After the meeting, Altman told reporters “we’re surprisingly on the same page on what needs to happen.”

Several of the companies at the meeting will participate in a public examination of their AI operations, including Anthropic, Google, Hugging Face, NVIDIA Corp, OpenAI, and Stability AI.

The move demonstrates that the Biden Administration is willing to support new AI regulations and will enforce chief executives to ensure compliance that safeguards users. The Biden Administration announced that it has invested $140 million into the National Science Foundation to launch seven new institutes for AI research and announced a plan for the federal government to release AI policy guidelines.

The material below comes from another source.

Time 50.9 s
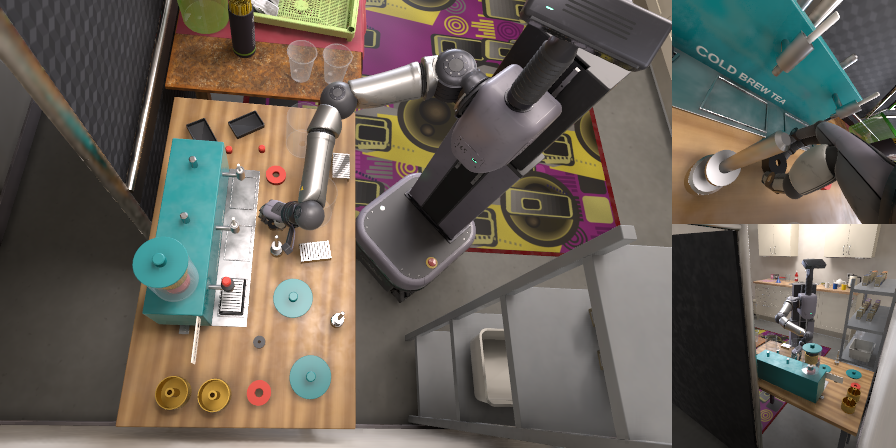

In 2022, the administration’s Office of Science and Technology Policy launched a Blueprint for an AI Bill of Rights to guide AI systems to protect the American public. The document addressed how AI operations should be safe and effective, not have discriminatory algorithms, include data privacy policies, provide notice and explanation of processes to the user, and offer alternative options to those who want to opt out. The blueprint cites financial services as a critical resource or service, and that in sensitive domains (such as finance), “your data and related inferences should only be used for necessary functions, and you should be protected by ethical review and use prohibitions.”

In February this year, Biden signed an executive order to eliminate bias in AI use, and has also released an AI risk management framework.